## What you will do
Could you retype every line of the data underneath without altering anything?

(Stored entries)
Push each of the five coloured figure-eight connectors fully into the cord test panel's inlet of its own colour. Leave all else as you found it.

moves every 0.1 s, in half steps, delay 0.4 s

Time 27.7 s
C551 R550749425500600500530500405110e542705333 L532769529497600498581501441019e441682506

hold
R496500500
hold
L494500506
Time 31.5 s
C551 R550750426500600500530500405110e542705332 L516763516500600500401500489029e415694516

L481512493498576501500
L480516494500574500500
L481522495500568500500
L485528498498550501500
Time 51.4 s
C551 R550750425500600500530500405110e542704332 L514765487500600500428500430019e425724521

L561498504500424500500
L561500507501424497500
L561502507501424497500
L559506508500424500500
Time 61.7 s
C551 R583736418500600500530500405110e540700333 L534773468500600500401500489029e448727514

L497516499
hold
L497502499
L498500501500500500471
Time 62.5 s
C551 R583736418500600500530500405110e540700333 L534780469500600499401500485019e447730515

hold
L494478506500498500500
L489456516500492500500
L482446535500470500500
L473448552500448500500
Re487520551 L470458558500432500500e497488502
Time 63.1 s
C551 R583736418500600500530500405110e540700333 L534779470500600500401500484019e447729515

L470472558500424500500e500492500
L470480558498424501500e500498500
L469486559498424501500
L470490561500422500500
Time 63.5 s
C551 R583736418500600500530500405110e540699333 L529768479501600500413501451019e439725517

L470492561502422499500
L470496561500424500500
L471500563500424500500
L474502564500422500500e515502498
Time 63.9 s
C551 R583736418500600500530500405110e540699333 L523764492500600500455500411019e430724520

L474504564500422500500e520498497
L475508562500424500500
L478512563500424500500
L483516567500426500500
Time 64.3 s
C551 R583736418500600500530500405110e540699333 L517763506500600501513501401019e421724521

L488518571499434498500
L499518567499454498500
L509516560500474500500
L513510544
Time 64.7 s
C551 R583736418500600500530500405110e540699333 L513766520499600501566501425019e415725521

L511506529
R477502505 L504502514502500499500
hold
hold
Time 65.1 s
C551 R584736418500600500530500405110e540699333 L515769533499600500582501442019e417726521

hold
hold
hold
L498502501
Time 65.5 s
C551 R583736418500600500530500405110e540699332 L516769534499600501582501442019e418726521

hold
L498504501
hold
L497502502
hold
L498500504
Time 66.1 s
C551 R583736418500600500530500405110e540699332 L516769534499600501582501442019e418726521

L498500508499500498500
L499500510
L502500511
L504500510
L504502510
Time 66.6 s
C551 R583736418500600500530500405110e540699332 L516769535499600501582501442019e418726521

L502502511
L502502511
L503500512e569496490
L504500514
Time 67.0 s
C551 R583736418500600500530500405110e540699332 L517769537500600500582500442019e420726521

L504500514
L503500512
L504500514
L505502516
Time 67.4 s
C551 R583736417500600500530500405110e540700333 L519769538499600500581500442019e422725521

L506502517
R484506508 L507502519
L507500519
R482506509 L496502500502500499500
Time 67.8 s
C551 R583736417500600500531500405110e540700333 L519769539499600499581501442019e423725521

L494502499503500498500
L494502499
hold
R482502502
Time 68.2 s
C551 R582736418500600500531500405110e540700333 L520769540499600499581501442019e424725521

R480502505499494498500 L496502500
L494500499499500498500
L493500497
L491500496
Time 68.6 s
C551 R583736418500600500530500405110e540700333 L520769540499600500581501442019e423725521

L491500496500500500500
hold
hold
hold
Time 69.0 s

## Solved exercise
Push each of the five coloured figure-eight connectors fully into the cord test panel's inlet of its own colour. Leave all else as you found it.

moves every 0.1 s, in half steps, delay 0.4 s

Time 27.7 s
C551 R550749425500600500530500405110e542705333 L532769529497600498581501441019e441682506

hold
R496500500
hold
L494500506
Time 31.5 s
C551 R550750426500600500530500405110e542705332 L516763516500600500401500489029e415694516

L481512493498576501500
L480516494500574500500
L481522495500568500500
L485528498498550501500
Time 51.4 s
C551 R550750425500600500530500405110e542704332 L514765487500600500428500430019e425724521

L561498504500424500500
L561500507501424497500
L561502507501424497500
L559506508500424500500
Time 61.7 s
C551 R583736418500600500530500405110e540700333 L534773468500600500401500489029e448727514

L497516499
hold
L497502499
L498500501500500500471
Time 62.5 s
C551 R583736418500600500530500405110e540700333 L534780469500600499401500485019e447730515

hold
L494478506500498500500
L489456516500492500500
L482446535500470500500
L473448552500448500500
Re487520551 L470458558500432500500e497488502
Time 63.1 s
C551 R583736418500600500530500405110e540700333 L534779470500600500401500484019e447729515

L470472558500424500500e500492500
L470480558498424501500e500498500
L469486559498424501500
L470490561500422500500
Time 63.5 s
C551 R583736418500600500530500405110e540699333 L529768479501600500413501451019e439725517

L470492561502422499500
L470496561500424500500
L471500563500424500500
L474502564500422500500e515502498
Time 63.9 s
C551 R583736418500600500530500405110e540699333 L523764492500600500455500411019e430724520

L474504564500422500500e520498497
L475508562500424500500
L478512563500424500500
L483516567500426500500
Time 64.3 s
C551 R583736418500600500530500405110e540699333 L517763506500600501513501401019e421724521

L488518571499434498500
L499518567499454498500
L509516560500474500500
L513510544
Time 64.7 s
C551 R583736418500600500530500405110e540699333 L513766520499600501566501425019e415725521

L511506529
R477502505 L504502514502500499500
hold
hold
Time 65.1 s
C551 R584736418500600500530500405110e540699333 L515769533499600500582501442019e417726521

hold
hold
hold
L498502501
Time 65.5 s
C551 R583736418500600500530500405110e540699332 L516769534499600501582501442019e418726521

hold
L498504501
hold
L497502502
hold
L498500504
Time 66.1 s
C551 R583736418500600500530500405110e540699332 L516769534499600501582501442019e418726521

L498500508499500498500
L499500510
L502500511
L504500510
L504502510
Time 66.6 s
C551 R583736418500600500530500405110e540699332 L516769535499600501582501442019e418726521

L502502511
L502502511
L503500512e569496490
L504500514
Time 67.0 s
C551 R583736418500600500530500405110e540699332 L517769537500600500582500442019e420726521

L504500514
L503500512
L504500514
L505502516
Time 67.4 s
C551 R583736417500600500530500405110e540700333 L519769538499600500581500442019e422725521

L506502517
R484506508 L507502519
L507500519
R482506509 L496502500502500499500
Time 67.8 s
C551 R583736417500600500531500405110e540700333 L519769539499600499581501442019e423725521

L494502499503500498500
L494502499
hold
R482502502
Time 68.2 s
C551 R582736418500600500531500405110e540700333 L520769540499600499581501442019e424725521

R480502505499494498500 L496502500
L494500499499500498500
L493500497
L491500496
Time 68.6 s
C551 R583736418500600500530500405110e540700333 L520769540499600500581501442019e423725521

L491500496500500500500
hold
hold
hold
Time 69.0 s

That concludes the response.